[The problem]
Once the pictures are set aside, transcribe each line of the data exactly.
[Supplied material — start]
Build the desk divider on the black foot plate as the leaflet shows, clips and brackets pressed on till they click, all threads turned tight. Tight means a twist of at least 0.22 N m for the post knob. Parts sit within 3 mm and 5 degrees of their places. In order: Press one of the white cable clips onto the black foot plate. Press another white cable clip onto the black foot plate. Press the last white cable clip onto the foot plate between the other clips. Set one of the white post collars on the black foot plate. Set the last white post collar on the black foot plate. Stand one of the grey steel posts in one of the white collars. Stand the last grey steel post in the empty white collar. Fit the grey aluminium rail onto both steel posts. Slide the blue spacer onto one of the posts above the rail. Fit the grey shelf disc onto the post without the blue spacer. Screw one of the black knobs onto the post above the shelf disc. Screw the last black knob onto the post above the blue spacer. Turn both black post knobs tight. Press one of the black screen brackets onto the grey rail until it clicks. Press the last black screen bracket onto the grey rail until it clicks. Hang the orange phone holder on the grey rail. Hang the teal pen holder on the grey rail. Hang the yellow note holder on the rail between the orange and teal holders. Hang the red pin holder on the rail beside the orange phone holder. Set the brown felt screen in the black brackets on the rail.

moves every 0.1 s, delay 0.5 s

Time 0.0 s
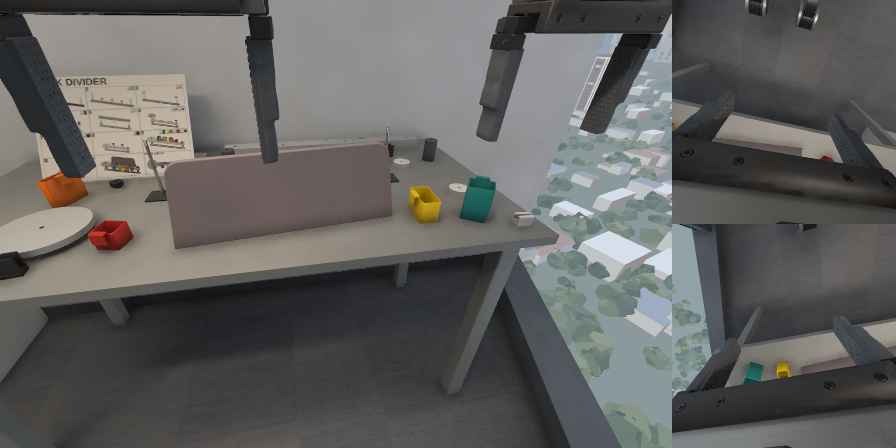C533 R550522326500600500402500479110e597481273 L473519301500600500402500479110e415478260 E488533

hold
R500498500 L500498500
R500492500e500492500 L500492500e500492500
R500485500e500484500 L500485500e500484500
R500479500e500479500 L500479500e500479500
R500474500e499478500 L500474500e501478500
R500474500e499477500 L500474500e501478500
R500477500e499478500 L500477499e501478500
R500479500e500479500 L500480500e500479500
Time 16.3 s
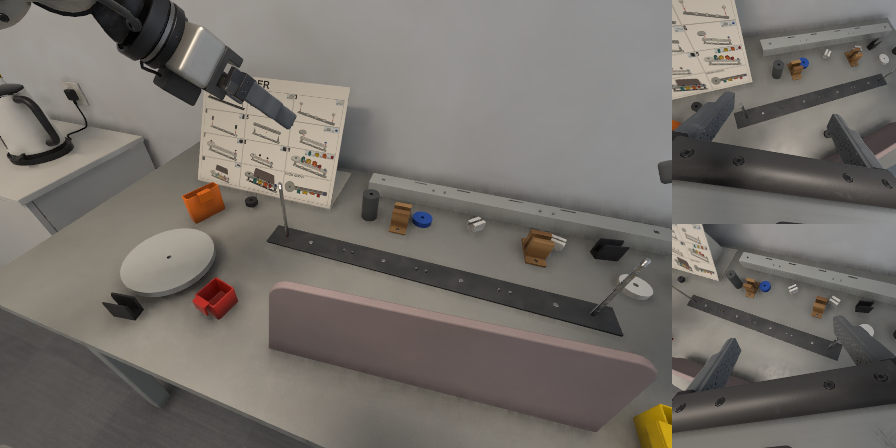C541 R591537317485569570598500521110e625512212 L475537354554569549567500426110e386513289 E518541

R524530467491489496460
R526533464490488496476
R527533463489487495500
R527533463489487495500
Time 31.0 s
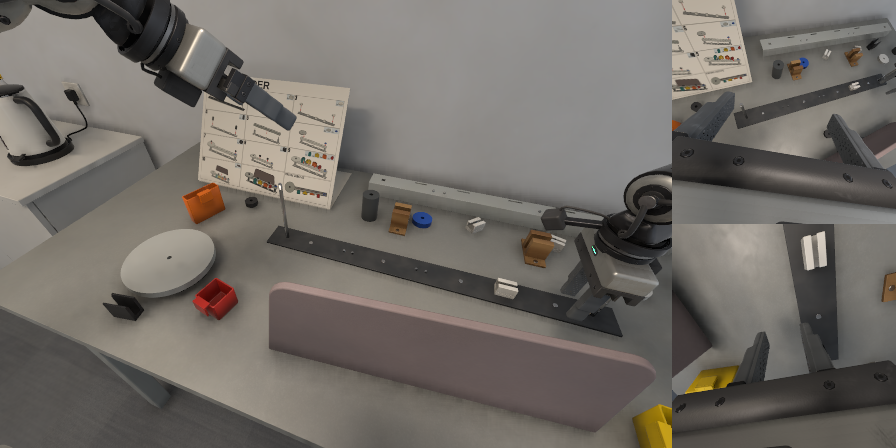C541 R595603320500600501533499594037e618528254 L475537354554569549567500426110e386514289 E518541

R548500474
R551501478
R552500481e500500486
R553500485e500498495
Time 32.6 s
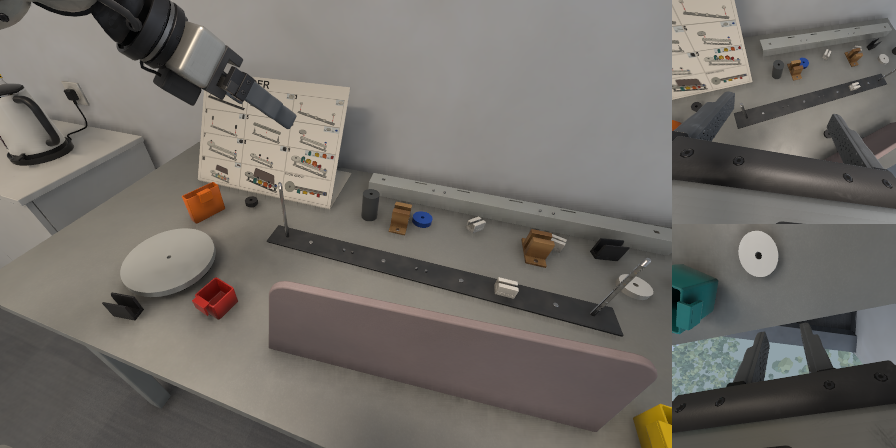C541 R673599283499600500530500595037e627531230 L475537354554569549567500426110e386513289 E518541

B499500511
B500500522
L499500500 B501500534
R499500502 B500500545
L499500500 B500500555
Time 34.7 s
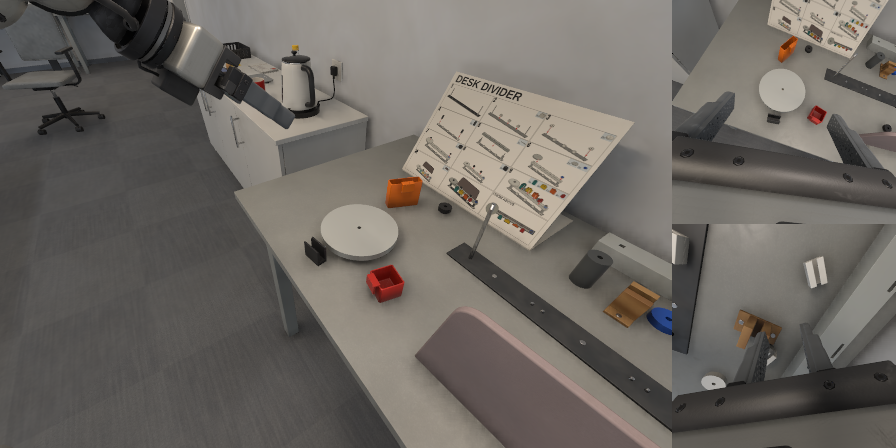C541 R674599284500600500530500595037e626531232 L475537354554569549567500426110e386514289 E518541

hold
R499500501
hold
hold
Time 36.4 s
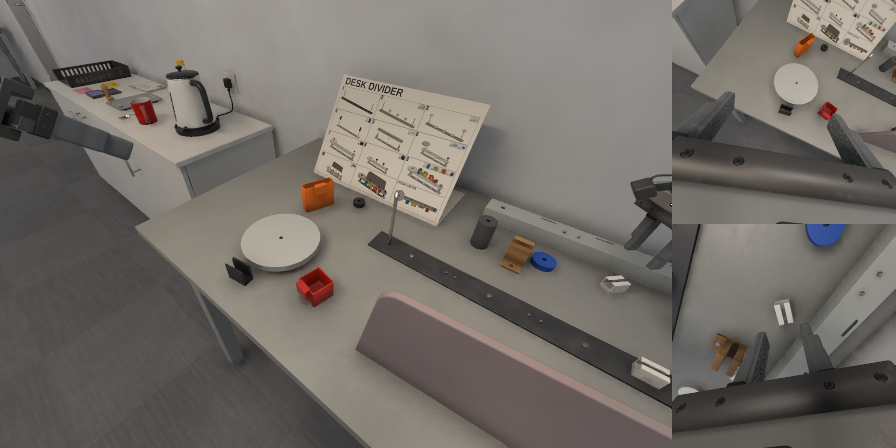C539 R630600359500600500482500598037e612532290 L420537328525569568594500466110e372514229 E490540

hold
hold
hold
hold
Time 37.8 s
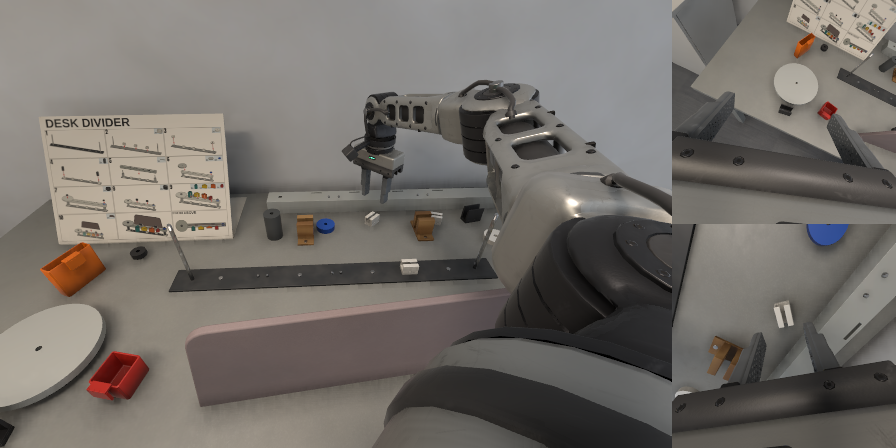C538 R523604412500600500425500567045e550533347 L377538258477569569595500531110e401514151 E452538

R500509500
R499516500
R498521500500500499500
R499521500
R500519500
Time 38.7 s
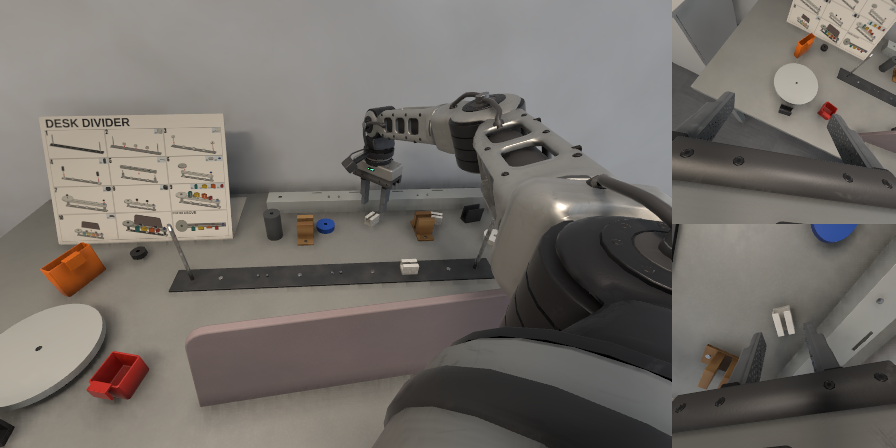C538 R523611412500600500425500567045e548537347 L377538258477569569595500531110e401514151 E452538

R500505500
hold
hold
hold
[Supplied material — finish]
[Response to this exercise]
Build the desk divider on the black foot plate as the leaflet shows, clips and brackets pressed on till they click, all threads turned tight. Tight means a twist of at least 0.22 N m for the post knob. Parts sit within 3 mm and 5 degrees of their places. In order: Press one of the white cable clips onto the black foot plate. Press another white cable clip onto the black foot plate. Press the last white cable clip onto the foot plate between the other clips. Set one of the white post collars on the black foot plate. Set the last white post collar on the black foot plate. Stand one of the grey steel posts in one of the white collars. Stand the last grey steel post in the empty white collar. Fit the grey aluminium rail onto both steel posts. Slide the blue spacer onto one of the posts above the rail. Fit the grey shelf disc onto the post without the blue spacer. Screw one of the black knobs onto the post above the shelf disc. Screw the last black knob onto the post above the blue spacer. Turn both black post knobs tight. Press one of the black screen brackets onto the grey rail until it clicks. Press the last black screen bracket onto the grey rail until it clicks. Hang the orange phone holder on the grey rail. Hang the teal pen holder on the grey rail. Hang the yellow note holder on the rail between the orange and teal holders. Hang the red pin holder on the rail beside the orange phone holder. Set the brown felt screen in the black brackets on the rail.

moves every 0.1 s, delay 0.5 s

Time 0.0 s
C533 R550522326500600500402500479110e597481273 L473519301500600500402500479110e415478260 E488533

hold
R500498500 L500498500
R500492500e500492500 L500492500e500492500
R500485500e500484500 L500485500e500484500
R500479500e500479500 L500479500e500479500
R500474500e499478500 L500474500e501478500
R500474500e499477500 L500474500e501478500
R500477500e499478500 L500477499e501478500
R500479500e500479500 L500480500e500479500
Time 16.3 s
C541 R591537317485569570598500521110e625512212 L475537354554569549567500426110e386513289 E518541

R524530467491489496460
R526533464490488496476
R527533463489487495500
R527533463489487495500
Time 31.0 s
C541 R595603320500600501533499594037e618528254 L475537354554569549567500426110e386514289 E518541

R548500474
R551501478
R552500481e500500486
R553500485e500498495
Time 32.6 s
C541 R673599283499600500530500595037e627531230 L475537354554569549567500426110e386513289 E518541

B499500511
B500500522
L499500500 B501500534
R499500502 B500500545
L499500500 B500500555
Time 34.7 s
C541 R674599284500600500530500595037e626531232 L475537354554569549567500426110e386514289 E518541

hold
R499500501
hold
hold
Time 36.4 s
C539 R630600359500600500482500598037e612532290 L420537328525569568594500466110e372514229 E490540

hold
hold
hold
hold
Time 37.8 s
C538 R523604412500600500425500567045e550533347 L377538258477569569595500531110e401514151 E452538

R500509500
R499516500
R498521500500500499500
R499521500
R500519500
Time 38.7 s
C538 R523611412500600500425500567045e548537347 L377538258477569569595500531110e401514151 E452538

R500505500
hold
hold
hold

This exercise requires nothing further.